Good luck. Let me know.
That”s great to hear that everything is working well for you. Let me know if you have any more questions.
Most metal film resistors (usually blue in color) are specified to be within 1% tolerance of the given value. This is indicated by the brown stripe at the end of the colored bands. If you are using carbon film resistors (usually tan in color), they are usually 5% tolerance, indicated by the gold stripe at the end of the colored bands. If all you have is 5% resistors then you could hand match them. In practicality it’s really not that big of deal with the Cortado in your application. The weakest link in the chain by far will be how well you couple the disc to the floor boards. The audio fidelity of the system mostly hinges on that.
Attached is a circuit that I just drew up.
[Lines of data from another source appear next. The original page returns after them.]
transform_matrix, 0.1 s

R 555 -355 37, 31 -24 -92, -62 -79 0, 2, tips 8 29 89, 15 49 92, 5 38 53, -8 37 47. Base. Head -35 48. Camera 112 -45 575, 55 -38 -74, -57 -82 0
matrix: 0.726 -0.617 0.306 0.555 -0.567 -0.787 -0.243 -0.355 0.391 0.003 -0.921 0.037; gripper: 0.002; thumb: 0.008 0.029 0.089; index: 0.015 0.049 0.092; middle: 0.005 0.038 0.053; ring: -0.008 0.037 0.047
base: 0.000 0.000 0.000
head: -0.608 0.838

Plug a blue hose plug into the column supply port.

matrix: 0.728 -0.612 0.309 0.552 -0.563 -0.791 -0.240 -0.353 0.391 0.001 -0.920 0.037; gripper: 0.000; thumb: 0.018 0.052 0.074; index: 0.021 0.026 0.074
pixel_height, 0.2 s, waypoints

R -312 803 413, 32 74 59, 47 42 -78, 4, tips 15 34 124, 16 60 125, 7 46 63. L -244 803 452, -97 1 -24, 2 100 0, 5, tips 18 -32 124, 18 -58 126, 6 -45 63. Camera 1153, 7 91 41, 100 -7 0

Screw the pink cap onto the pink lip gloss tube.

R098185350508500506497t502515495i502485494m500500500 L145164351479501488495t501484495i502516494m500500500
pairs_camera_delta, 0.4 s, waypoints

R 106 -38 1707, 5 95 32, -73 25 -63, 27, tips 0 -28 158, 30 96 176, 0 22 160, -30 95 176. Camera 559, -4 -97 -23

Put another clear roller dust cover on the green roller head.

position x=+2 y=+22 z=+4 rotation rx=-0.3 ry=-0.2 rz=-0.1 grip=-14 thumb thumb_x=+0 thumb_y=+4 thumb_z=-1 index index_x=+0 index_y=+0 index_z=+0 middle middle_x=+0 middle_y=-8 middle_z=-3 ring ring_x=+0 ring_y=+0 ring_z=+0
It shows you how you could use your external power supply as phantom power for the Cortado. As you can see, pins 2 and 3 of the XLR jack are used for both signal and phantom power. The signal (an ac voltage) is superimposed on the DC phantom power. The signal is the separated from the DC via the two 47uF/63V capacitors. Make sure they are rated for a voltage higher than your phantom power. The XLR pins (2 and 3) are separated from each other via the two 6.8K resistors. The two 100K resistors are to give the caps a place to drain when nothing is plugged into the XLR cable. You may need to increase the value of these (to has high as 1M) if the Cortado has a hard time driving the signal past them (ie the output signal is lower than you want). Let me know if you need more explanation or if you have other questions.